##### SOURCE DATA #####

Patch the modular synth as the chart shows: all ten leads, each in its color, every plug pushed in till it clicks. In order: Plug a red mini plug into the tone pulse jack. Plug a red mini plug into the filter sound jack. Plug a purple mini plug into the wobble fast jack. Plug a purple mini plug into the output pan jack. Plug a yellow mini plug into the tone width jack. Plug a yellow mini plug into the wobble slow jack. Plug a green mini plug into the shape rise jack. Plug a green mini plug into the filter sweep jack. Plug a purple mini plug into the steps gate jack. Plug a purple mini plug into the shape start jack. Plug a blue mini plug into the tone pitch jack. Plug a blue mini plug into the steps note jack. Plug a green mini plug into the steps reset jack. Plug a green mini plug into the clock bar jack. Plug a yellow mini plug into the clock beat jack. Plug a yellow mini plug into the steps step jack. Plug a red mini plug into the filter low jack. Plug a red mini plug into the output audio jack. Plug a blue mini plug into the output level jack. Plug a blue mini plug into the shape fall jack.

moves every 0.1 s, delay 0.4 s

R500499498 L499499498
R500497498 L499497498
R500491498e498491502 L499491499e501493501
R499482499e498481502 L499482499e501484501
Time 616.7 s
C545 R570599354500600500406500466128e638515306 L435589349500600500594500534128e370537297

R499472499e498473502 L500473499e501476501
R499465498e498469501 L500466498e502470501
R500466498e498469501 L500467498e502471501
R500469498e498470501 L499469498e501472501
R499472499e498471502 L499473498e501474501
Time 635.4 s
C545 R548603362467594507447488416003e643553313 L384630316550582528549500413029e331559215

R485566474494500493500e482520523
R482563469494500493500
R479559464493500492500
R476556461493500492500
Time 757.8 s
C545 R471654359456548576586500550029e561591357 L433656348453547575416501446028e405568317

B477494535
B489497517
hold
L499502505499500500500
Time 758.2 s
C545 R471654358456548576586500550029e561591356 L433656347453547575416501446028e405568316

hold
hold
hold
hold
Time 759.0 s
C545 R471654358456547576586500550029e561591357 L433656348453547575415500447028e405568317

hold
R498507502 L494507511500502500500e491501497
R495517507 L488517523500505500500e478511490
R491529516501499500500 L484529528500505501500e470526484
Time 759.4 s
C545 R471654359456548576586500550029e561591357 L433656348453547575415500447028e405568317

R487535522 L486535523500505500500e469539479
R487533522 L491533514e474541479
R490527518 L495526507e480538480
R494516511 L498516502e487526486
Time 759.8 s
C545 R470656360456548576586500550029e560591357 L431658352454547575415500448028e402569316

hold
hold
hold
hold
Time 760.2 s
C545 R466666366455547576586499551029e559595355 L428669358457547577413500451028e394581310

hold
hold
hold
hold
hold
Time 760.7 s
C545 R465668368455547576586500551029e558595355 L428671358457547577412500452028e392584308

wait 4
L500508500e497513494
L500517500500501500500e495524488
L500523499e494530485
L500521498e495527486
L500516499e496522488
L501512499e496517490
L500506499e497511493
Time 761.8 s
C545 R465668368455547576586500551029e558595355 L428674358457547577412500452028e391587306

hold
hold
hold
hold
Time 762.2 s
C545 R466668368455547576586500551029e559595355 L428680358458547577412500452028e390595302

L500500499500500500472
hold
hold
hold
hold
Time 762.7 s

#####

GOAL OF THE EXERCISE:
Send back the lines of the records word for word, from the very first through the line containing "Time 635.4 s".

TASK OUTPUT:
Patch the modular synth as the chart shows: all ten leads, each in its color, every plug pushed in till it clicks. In order: Plug a red mini plug into the tone pulse jack. Plug a red mini plug into the filter sound jack. Plug a purple mini plug into the wobble fast jack. Plug a purple mini plug into the output pan jack. Plug a yellow mini plug into the tone width jack. Plug a yellow mini plug into the wobble slow jack. Plug a green mini plug into the shape rise jack. Plug a green mini plug into the filter sweep jack. Plug a purple mini plug into the steps gate jack. Plug a purple mini plug into the shape start jack. Plug a blue mini plug into the tone pitch jack. Plug a blue mini plug into the steps note jack. Plug a green mini plug into the steps reset jack. Plug a green mini plug into the clock bar jack. Plug a yellow mini plug into the clock beat jack. Plug a yellow mini plug into the steps step jack. Plug a red mini plug into the filter low jack. Plug a red mini plug into the output audio jack. Plug a blue mini plug into the output level jack. Plug a blue mini plug into the shape fall jack.

moves every 0.1 s, delay 0.4 s

R500499498 L499499498
R500497498 L499497498
R500491498e498491502 L499491499e501493501
R499482499e498481502 L499482499e501484501
Time 616.7 s
C545 R570599354500600500406500466128e638515306 L435589349500600500594500534128e370537297

R499472499e498473502 L500473499e501476501
R499465498e498469501 L500466498e502470501
R500466498e498469501 L500467498e502471501
R500469498e498470501 L499469498e501472501
R499472499e498471502 L499473498e501474501
Time 635.4 s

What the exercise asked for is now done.